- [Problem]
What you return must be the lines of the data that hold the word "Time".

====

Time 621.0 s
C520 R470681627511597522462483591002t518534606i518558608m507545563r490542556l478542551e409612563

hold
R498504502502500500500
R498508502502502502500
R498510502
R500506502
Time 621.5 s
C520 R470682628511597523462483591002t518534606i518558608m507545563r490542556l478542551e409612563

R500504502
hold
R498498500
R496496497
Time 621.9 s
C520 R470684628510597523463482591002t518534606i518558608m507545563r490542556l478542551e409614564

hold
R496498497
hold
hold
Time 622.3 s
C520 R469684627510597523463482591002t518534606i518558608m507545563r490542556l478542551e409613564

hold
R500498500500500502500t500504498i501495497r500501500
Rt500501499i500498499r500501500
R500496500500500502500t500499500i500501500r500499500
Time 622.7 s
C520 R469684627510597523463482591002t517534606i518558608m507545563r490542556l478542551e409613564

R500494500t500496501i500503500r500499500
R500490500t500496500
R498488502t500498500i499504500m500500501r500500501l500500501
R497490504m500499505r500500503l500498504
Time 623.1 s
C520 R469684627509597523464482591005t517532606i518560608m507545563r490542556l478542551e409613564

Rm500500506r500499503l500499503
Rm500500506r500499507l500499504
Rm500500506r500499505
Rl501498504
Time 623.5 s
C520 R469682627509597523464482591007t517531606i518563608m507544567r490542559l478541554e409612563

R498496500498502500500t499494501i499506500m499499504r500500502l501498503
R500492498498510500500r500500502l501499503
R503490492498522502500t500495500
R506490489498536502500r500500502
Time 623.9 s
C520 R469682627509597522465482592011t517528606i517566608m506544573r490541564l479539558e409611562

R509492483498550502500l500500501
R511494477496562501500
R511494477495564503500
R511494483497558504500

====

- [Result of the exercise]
Time 621.0 s
Time 621.5 s
Time 621.9 s
Time 622.3 s
Time 622.7 s
Time 623.1 s
Time 623.5 s
Time 623.9 s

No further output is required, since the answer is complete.